Below: COP17 in Durban in 2011 culminated in a mass protest inside the conference centre against rich country demands.

WHAT TO EXPECT AT COP26

Developed countries’ failure to cut emissions has been matched by a failure to provide the promised climate finance for mitigation and adaptation.

In order to secure a deal in Copenhagen in 2009 and then in Cancun in 2010, developed countries agreed to mobilise $100 billion per year by 2020. Yet they have failed to meet this promise and in 2015 in Paris, the goalposts to meet this target were extended to 2025 (see page 18-19).
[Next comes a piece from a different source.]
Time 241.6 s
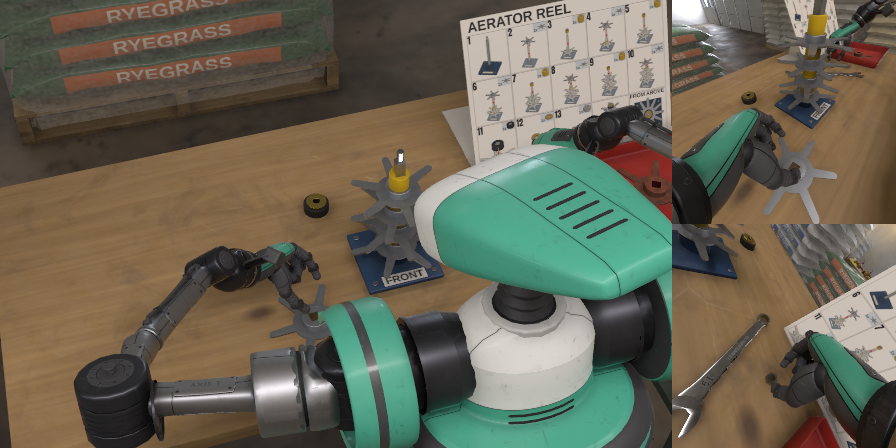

Beyond the broken promises, there is also a reluctance to engage in any discussion on finance for addressing loss and damage. This is a major problem, because what climate science is showing is that the adverse impacts of climate change are getting worse and worse, with much damage to developing countries where it is no longer possible to just adapt.

Given the track-record of developed countries, there is real danger that COP26 will see more tricks being played to give the illusion that the world is on track to limit temperature rise to below 1.5C. It can be expected that more promises will be made by rich countries that there will be increased money coming if more developing countries get on board with longterm net zero targets, and agree to the rules for carbon markets. Then, Glasgow would be declared a so-called ‘successful’ COP, but not all of us will be applauding.

Meena Raman is senior researcher at the Third World Network, www.twn.my.